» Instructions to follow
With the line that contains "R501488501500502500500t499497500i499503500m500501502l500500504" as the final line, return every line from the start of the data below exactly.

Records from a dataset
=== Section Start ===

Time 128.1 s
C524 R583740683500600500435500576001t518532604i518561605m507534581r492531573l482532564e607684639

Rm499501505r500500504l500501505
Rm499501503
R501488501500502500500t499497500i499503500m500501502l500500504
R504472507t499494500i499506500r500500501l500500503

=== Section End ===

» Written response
Time 128.1 s
C524 R583740683500600500435500576001t518532604i518561605m507534581r492531573l482532564e607684639

Rm499501505r500500504l500501505
Rm499501503
R501488501500502500500t499497500i499503500m500501502l500500504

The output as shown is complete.